São sucessos muito de
ordem íntima, de caráter assaz esquisito. Narro-os, sob palavra, sob
segredo. Pejo-me. Tenho de demais resumi-los.
Pois foi que, mais tarde, anos, ao fim
de uma ocasião de sofrimentos grandes, de novo me defrontei — não rosto a
rosto. O espelho mostrou-me. Ouça. Por um certo tempo, nada enxerguei. Só
então, só depois: o tênue começo de um quanto como uma luz, que se
nublava, aos poucos tentando-se em débil cintilação, radiância. Seu mínimo
ondear comovia-me, ou já estaria contido em minha emoção? Que luzinha, aquela,
que de mim se emitia, para deter-se acolá, refletida, surpresa? Se quiser,
infira o senhor mesmo.
São coisas que se não devem
entrever; pelo menos, além de um tanto. São outras coisas, conforme
pude distinguir, muito mais tarde — por último — num espelho. Por aí,
perdoe-me o detalhe, eu já amava — já aprendendo, isto seja, a
conformidade e a alegria. E… Sim, vi, a mim mesmo, de novo, meu rosto, um
rosto; não este, que o senhor razoavelmente me atribui. Mas o
ainda-nem-rosto — quase delineado, apenas — mal emergindo, qual uma flor
pelágica, de nascimento abissal… E era não mais que: rostinho de menino, de
menosque-menino, só. Só. Será que o senhor nunca compreenderá?
Devia ou não devia
contar-lhe, por motivos de talvez. Do que digo, descubro, deduzo. Será, se?

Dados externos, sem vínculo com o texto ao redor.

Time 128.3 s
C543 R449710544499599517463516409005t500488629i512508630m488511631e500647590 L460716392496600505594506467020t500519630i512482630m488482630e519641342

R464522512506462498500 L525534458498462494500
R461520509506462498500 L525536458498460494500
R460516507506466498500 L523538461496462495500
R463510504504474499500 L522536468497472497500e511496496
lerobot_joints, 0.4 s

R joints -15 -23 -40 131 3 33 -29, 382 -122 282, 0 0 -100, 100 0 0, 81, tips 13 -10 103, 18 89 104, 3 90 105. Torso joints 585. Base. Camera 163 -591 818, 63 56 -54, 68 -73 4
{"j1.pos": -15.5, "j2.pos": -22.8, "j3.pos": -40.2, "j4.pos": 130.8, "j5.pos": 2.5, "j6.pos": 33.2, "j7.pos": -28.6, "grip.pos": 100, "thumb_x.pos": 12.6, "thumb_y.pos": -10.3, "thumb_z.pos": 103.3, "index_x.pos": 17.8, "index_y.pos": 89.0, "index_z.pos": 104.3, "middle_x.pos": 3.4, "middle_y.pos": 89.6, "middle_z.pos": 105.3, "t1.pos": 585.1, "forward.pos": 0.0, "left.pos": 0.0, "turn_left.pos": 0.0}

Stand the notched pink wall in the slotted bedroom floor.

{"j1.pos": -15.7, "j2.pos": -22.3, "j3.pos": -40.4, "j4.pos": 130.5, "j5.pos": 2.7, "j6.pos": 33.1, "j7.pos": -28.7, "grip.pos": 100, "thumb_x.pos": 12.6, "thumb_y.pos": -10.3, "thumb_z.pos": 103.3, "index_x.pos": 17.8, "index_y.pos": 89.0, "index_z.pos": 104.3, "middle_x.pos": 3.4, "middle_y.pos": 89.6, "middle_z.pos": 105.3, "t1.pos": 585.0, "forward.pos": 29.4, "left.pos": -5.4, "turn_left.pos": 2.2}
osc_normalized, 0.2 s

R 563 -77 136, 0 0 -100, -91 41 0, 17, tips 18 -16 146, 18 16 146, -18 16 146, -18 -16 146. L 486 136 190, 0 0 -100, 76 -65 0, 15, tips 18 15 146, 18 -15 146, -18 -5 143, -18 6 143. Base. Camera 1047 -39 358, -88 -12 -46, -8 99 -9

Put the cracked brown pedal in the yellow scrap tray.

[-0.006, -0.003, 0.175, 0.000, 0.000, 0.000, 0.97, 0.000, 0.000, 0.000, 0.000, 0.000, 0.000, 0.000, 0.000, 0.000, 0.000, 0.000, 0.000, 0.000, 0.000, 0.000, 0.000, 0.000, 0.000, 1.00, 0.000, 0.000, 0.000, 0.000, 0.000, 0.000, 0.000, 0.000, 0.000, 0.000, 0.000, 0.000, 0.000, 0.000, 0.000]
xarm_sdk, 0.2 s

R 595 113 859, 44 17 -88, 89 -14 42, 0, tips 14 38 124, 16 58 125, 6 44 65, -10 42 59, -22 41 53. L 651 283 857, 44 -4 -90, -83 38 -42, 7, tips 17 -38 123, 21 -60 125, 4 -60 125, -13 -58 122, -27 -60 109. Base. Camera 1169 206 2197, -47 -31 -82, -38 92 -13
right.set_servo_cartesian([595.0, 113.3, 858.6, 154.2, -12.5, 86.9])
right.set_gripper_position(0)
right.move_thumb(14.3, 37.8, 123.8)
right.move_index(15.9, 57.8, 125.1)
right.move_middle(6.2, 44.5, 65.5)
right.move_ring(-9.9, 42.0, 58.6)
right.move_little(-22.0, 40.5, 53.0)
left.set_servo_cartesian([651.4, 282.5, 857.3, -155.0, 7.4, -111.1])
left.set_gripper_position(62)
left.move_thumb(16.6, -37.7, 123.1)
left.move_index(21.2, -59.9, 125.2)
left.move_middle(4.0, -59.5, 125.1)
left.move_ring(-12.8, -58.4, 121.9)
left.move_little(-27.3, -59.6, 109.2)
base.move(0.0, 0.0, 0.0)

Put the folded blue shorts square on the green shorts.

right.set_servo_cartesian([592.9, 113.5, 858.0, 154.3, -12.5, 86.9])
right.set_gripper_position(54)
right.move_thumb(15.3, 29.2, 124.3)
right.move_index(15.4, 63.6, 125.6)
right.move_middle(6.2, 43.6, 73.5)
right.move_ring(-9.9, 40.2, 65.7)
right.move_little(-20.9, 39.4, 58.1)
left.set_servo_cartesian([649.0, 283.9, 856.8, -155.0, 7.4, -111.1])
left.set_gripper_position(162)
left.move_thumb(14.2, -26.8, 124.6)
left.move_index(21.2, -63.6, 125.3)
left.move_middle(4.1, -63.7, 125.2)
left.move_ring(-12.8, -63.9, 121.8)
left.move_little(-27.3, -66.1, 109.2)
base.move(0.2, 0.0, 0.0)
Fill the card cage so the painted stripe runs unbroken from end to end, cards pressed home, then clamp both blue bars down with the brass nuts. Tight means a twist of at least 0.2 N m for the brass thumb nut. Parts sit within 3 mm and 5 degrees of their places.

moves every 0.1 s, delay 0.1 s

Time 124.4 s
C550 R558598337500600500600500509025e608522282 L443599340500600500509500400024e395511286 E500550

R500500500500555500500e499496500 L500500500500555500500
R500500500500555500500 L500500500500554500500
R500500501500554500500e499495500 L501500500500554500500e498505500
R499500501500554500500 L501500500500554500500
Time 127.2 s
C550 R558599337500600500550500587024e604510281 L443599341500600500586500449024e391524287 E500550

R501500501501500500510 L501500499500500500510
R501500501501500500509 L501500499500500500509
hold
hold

Apalpo o evidente? Tresbusco. Será este nosso desengonço e mundo o plano —
intersecção de planos — onde se completam de fazer as almas?
Se sim, a “vida” consiste em experiência
extrema e séria; sua técnica — ou pelo menos parte — exigindo o consciente
alijamento, o despojamento, de tudo o que obstrui o crescer da alma, o que a
atulha e soterra? Depois, o “salto mortale”… — digo-o, do jeito, não
porque os acrobatas italianos o aviventaram, mas por precisarem de toque e
timbre novos as comuns expressões, amortecidas… E o julgamento-problema,
podendo sobrevir com a simples pergunta: — “Você chegou a existir?”
Sim? Mas, então, está irremediavelmente
destruída a concepção de vivermos em agradável acaso, sem razão nenhuma,
num vale de bobagens? Disse. Se me permite, espero, agora, sua opinião, mesma,
do senhor, sobre tanto assunto. Solicito os reparos que se digne dar-me, a
mim, servo do senhor, recente amigo, mas companheiro no amor da ciência,
de seus transviados acertos e de seus esbarros titubeados. Sim?